Not long ago, I was working on a SQL Server database that was growing quickly and was using a lot of disk space. After an initial check, I noticed that the amount of records in the largest table was not that many (only about 150,000) and the size of the database was a little over 100GB. The large table contained only 2 columns, an ID and a VARBINARY field that was quite wide (in terms of the amount of data stored in each row), hence the size. Eventually, I had to come up with a strategy to purge old information in chunks, because a single delete would have caused blocking and other potential issues.

I was thinking to myself, what if I run into a similar situation with other RDBMS (MySQL or PostgreSQL)? Would I see similar results if I had to delete lots of rows from tables with very wide rows? I got curious enough to give it a try and will share my results. I hope you find this as interesting as I did while doing the tests.

Solution

In this tip I will be presenting the results I compiled after performing records deletions within each respective RDBMS. The tests will be done against a set of 10,000 records in a table that only has an id column and a wide string (1,000,000 characters to be precise).

Initial considerations

As you probably already have guessed by the title of this article, I'm performing the tests against a SQL Server, MySQL and PostgreSQL database instance. To keep things as fair as possible, I'm performing each test in a Linux virtual machine that has the exact same specs; for the data type of the wide column, I tried to choose something as homologous as possible between them. One last detail for the RDBMS setup is that I tested them right out of the box, without any best practices, tuning, or specific parameter settings to possibly help improve performance.

VM Specs

OS: Ubuntu Server 20.04 LTS
CPU: Intel Core i7 2.7GHz (3820QM)
RAM: 8GB DDR3 1600MHz
Volume Size: 25GB

Information related to the RDBMSs and their respective runs

I used the latest available version of each product to keep things as fair as possible.
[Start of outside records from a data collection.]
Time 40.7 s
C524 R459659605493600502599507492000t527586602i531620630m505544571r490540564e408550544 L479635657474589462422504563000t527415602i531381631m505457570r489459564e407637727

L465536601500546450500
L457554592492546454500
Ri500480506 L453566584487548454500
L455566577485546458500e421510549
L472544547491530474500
The scenario for the test goes like this:

1 - A simple test database is created in each DB instance and a table containing the wide column, with a structure similar to this:

CREATE TABLE test(
    **id INT NOT NULL PRIMARY KEY AUTOINCREMENT,
    ***wide VARCHAR(MAX) NOT NULL
)

The syntax for the auto increment id varies within each RDBMS, but it is just to give you an idea.

The data type of the wide column is not exactly the same across all RDBMSs, but I tried to choose one for each that allows me to store the exact same data in each of them, to keep things as similar as possible.

2 - A round of 10,000 records is inserted and the following rounds of deletes are performed:

Time to delete 1,000 rows, as well as the size of the respective transaction log file after its completion.
Time to delete 2,000 rows, as well as the size of the respective transaction log file after its completion.
Time to delete 3,000 rows, as well as the size of the respective transaction log file after its completion.
Time to delete 4,000 rows, as well as the size of the respective transaction log file after its completion.
Time to delete 5,000 rows, as well as the size of the respective transaction log file after its completion.
Time to delete 10,000 rows, as well as the size of the respective transaction log file after its completion.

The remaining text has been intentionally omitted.